Я задумчиво очертил пальцами призрачные контуры грандиозного поднятия, по размерам сопоставимого с Африкой к югу от реки Конго, и остановился у её восточного края.
Здесь Марс казался расколотым какими-то катастрофическими силами надвое. Поверхность планеты, словно, взрывала чудовищная извилистая борозда, протянувшаяся с запада на восток на четыре с половиной тысячи километров почти параллельно экватору между пятой и двадцатой параллелями южной широты. Крутизна склонов в ней достигала в некоторых каньонах двадцати градусов.
«Долина Маринеров», — прочитал я крохотные светящиеся буквы.
Вот он, грандиозный шрам, оставленный на теле планеты той ужасной катастрофой, о которой говорил Амоль Сайн! Назван так в честь первых исследовательских аппаратов, подлетевших к Марсу полторы тысячи лет назад, и сфотографировавших его поверхность. На западной окраине этого грандиозного каньона находилась уникальная система пересекающихся долин — Лабиринт Ночи.
Я не уставал поражаться масштабам этой планеты. Всё на ней было «самое-самое»: самая высокая в Солнечной системе гора, и вот эта, самая глубокая пропасть, достигавшая в глубину шести километров при максимальной ширине в семьсот километров.
Я проследил глазами за её восточной оконечностью, которая поворачивала на север, к экватору и вливалась в хаотическую местность. Из северной части её, словно, глубокие трещины в древней скале, начинались широкие и длинные каналы, глубоко врезанные в марсианскую поверхность — Симуд, Тиу и Арес.

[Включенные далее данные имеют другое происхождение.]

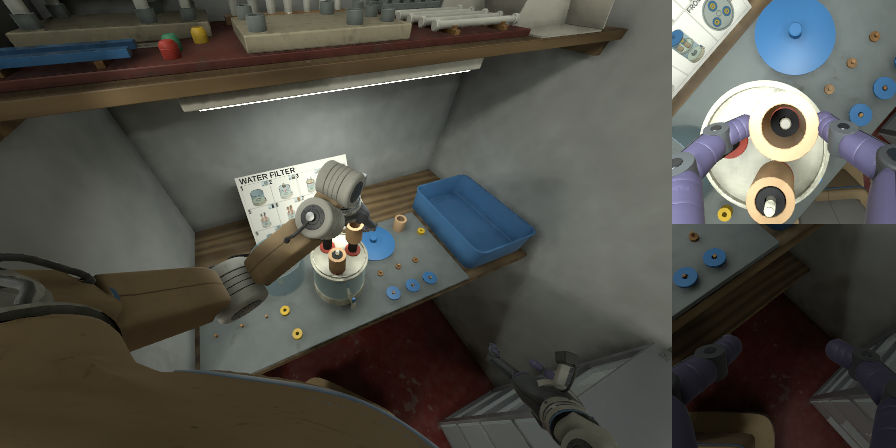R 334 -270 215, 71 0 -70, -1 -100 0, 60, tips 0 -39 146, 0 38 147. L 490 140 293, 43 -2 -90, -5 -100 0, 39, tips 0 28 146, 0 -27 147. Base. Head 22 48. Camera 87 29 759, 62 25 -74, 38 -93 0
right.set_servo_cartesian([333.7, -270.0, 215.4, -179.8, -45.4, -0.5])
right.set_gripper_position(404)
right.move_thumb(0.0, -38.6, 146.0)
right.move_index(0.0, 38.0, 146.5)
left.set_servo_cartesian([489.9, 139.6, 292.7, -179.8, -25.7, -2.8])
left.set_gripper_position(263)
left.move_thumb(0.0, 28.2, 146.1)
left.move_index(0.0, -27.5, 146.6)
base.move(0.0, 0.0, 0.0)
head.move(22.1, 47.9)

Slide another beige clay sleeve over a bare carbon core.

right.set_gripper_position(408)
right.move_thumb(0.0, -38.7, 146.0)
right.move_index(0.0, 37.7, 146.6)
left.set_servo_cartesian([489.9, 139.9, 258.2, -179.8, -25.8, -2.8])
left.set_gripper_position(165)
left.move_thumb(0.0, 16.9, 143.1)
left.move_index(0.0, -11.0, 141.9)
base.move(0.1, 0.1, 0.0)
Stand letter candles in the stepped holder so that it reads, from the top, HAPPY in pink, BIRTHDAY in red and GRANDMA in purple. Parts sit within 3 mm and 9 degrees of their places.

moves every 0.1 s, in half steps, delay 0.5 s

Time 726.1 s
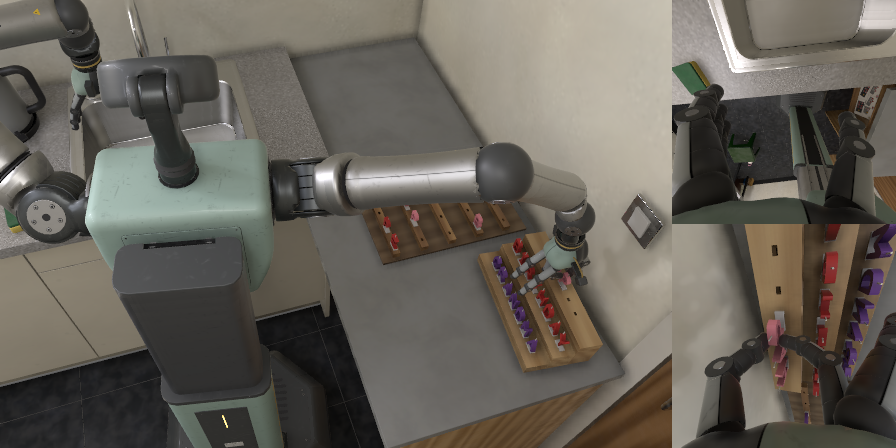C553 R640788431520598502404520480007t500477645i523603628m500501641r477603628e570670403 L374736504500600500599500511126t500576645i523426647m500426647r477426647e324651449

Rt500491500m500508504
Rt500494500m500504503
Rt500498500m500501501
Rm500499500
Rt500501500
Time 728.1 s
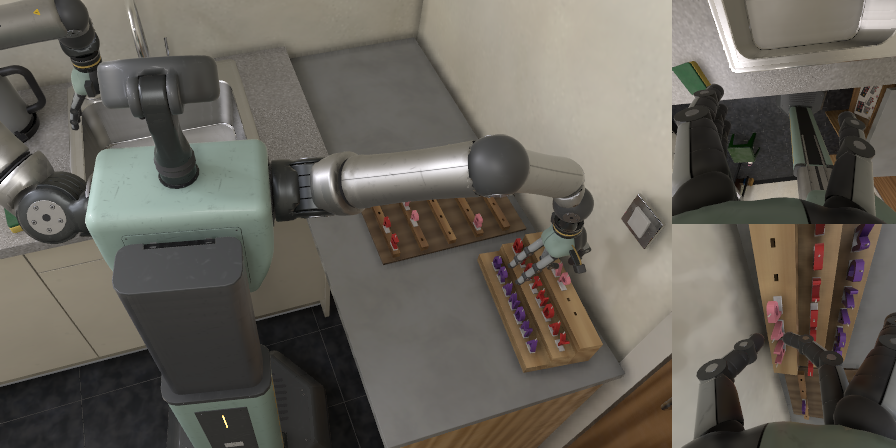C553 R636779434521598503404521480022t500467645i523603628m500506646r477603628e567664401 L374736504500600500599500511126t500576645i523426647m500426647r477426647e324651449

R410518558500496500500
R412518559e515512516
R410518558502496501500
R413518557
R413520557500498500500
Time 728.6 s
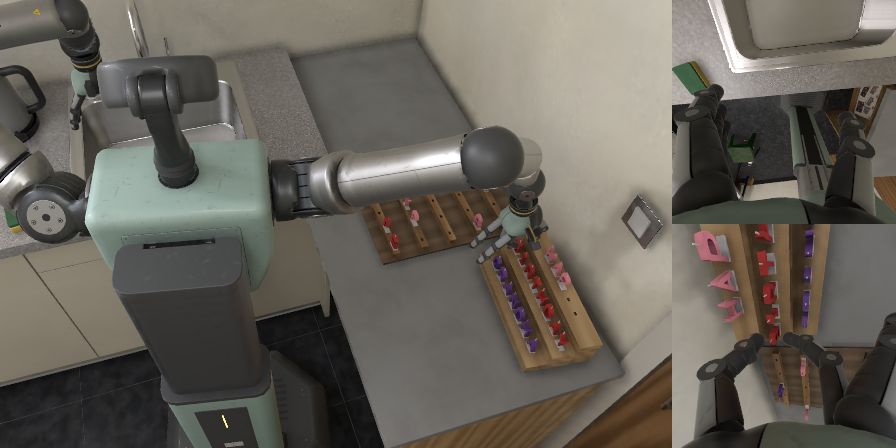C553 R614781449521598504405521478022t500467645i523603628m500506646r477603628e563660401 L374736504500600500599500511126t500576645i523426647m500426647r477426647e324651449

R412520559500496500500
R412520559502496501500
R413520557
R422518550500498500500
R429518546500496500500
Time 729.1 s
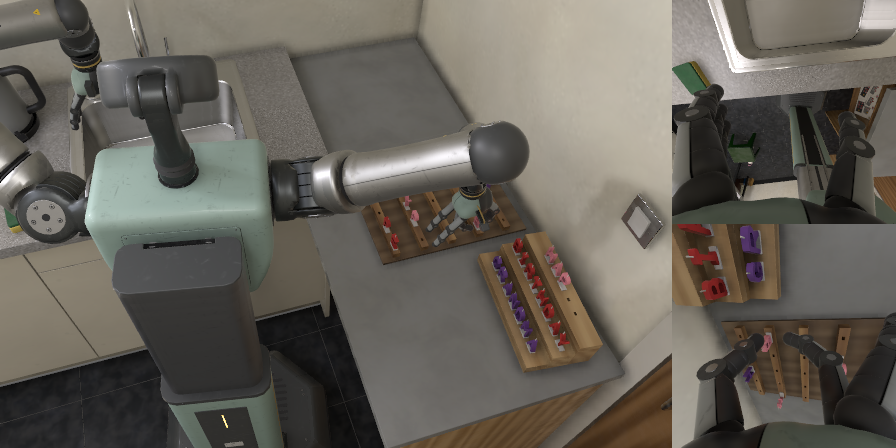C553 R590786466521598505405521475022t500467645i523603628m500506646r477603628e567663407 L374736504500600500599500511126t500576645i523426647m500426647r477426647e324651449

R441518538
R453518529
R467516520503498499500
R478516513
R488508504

Они пересекали дно огромной котловины, в которой находилась станция «Заря» — равнины Хриса — где к ним присоединялись другие каналы, самый протяженный из которых — Касей — тянулся на три тысячи километров.
Вот оно, живое доказательство огромных потоков воды, когда-то с невероятной скоростью стекавших из южного полушария планеты в северное, поскольку текли они под уклон — доказательство древней катастрофы и, возможно, столь же древней жизни…
В дверь тихо постучали. От неожиданности я вздрогнул. Это был всего лишь древний рефлекс, заложенный в каждом человеке природой ещё в тёмном прошлом. Действительно, бояться на станции было не кого. Но кто мог прийти ко мне в столь поздний час? Может быть это Акира Кензо?
Я шагнул к двери и удивился ещё больше, когда увидел на пороге Светлану. Она улыбнулась, видимо, моему ошеломленному виду, и, слегка потупив взор, спросила:
— Можно войти?
— Да, конечно!
Я отошёл в сторону, сконфуженный своей нерасторопностью. Она смело прошла в мою комнату, на минуту остановилась около светящегося марсианского глобуса. Задумчиво бросила:
— Изучаете топографию Марса?
— Пытаюсь, — улыбнулся я, закрывая дверь и внимательно наблюдая за своей ночной гостьей.
Она была невысокого роста, наверное, выше Эйго, но, тем не менее, не на много. Подобные ей женщины всегда нравились мне — не выше метра шестидесяти или чуть больше. Я никогда не любил слишком высоких девушек.
Под тонким белым платьем с фиолетовыми цветами угадывалась стройная сильная фигура, а во всех её движениях сквозила какая-то особенная, едва уловимая грация. Цветы на платье при каждом её шаге тускло мерцали, сменяя окраску от густо-фиолетового до бледно-василькового. И сама ткань становилась полупрозрачной и невесомой, ещё больше подчеркивая изгибы и линии тела девушки.
Светлана остановилась около окна, вполоборота ко мне, и задумчиво посмотрела на звёзды.
Я терпеливо ждал, остановившись в двух шагах от неё.
— Вам нравится Марс? — наконец, спросила она, не оборачиваясь и продолжая смотреть в окно.
— Пожалуй… Я ещё плохо знаком с этой планетой.
Светлана посмотрела на меня прямым открытым взглядом.
— А я обожаю Марс! Эйго — она наш протоэкзобиолог[11] — уверена, что в прошедшие времена Марс был полон жизни. Здесь цвели сады, текли реки, и возможно даже пели птицы… Может быть, вам покажется это странным, но в душе я ощущаю некую причастность к Марсу, словно моя судьба во всех рождениях была сплетена именно с ним, — доверительно призналась она.
Я внимательно посмотрел в её светящиеся вдохновенной радостью глаза. Багряных всполохов в них больше не было. Сейчас они казались тёмными, почти чёрными, наверное, из-за расширившихся зрачков.